I pull my phone out of my jeans pocket. Lucky me, my phone was on the charge when Avril woke me this morning, so it's still almost fully charged. With careful use it should have power for about three more days. I power down all the battery draining apps, then laugh at myself. Like it can find Instagram here. I turn off the Wi-Fi and mobile data. I stare at the home screen of my silenced phone, a photo of me and my ex sharing an ice cream in Brighton stares back at me. That was last weekend. 

I wonder if my ex has taken their new partner to the same place, bought them the same ice cream and asked them to do the same silly selfie with them. I wonder if they made the photo their home screen image. I delete it and Marc's face vanishes. I won't cry. I already cried enough down at the local last night first on my best friend Avril's shoulders, then on Luke's bigger and better ones. 

Anyway, crying here is ridiculous. I would be crying about a baby that isn't going to be born for thousands of years. And that's just dumb. I pocket my phone and take another sip and examine the cup as I swallow. It's got embossed images of nightingales in flight. It's very pretty. Everything here is pretty. I like all the pretty.

The door to the apartment opens. From my vantage point, I watch the prince wrestle in a large gold tray laden with food. One of the guards ducks in behind him to pull the door shut, but not before he cuts a look over to me. Our eyes meet. His are cold. Murderous even. Well, that's not nice. The door closes with a dull, respectful thud. 

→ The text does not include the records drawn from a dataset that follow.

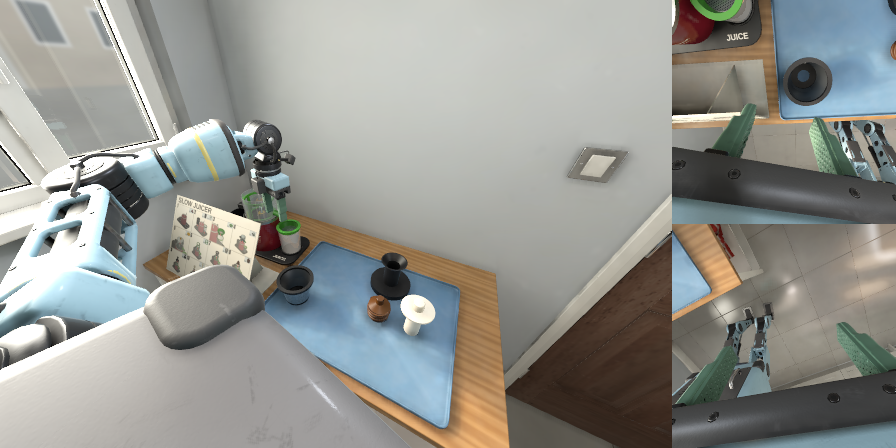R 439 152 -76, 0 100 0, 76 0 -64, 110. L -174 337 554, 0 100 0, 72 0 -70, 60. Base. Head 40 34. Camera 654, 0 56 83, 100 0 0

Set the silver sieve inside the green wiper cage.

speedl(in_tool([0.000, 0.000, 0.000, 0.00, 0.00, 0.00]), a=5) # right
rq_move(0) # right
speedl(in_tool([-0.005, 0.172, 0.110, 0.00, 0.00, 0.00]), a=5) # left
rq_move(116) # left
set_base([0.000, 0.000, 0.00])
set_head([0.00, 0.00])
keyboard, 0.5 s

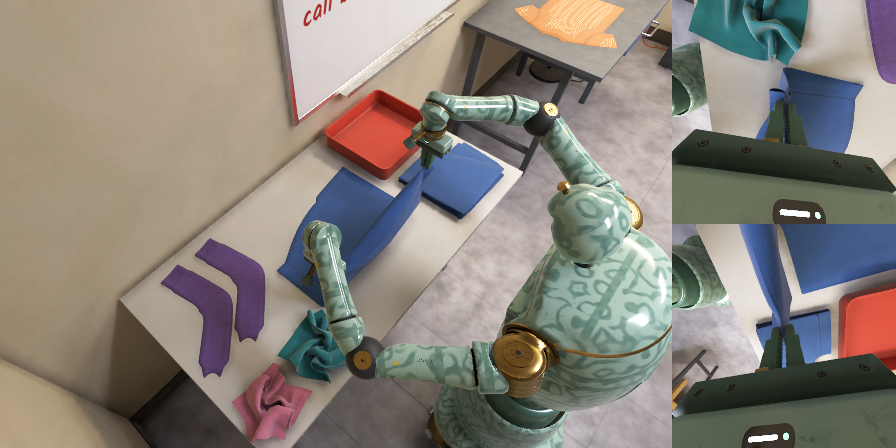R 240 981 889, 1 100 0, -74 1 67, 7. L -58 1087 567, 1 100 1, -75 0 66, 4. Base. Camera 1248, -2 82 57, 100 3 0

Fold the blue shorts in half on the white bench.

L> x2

I get up and follow the mouth-watering scent of roasted meat and fresh-baked bread. Further down the terrace, in the deep shade of the awning the prince is busying himself laying out a variety of dishes on the low table before the divan. He stands back and rubs his hands together, inspecting his work, utterly unaware of my surveyal from the adjoining terrace of his stepsister's bedroom. He leans down to adjust one of the platters, so it's straight then after another beat of inspection, nods to himself. 

I bite back a laugh. This is the guy who will go down in history as one of the ancient world's greatest military commanders, if not the greatest, only superseded by Alexander the Great a thousand years from now. And he's faffing around with our breakfast. I step out of the awning's shade into the midday sun. It's stupidly hot and the heat makes me walk faster to reach him, the food, and blessed shade.

He looks up and notices the wine cup in my hand. His jaw hardens a touch. Maybe drinking before noon is bad form here. But he'll see, I'm fine. I'm totally fine.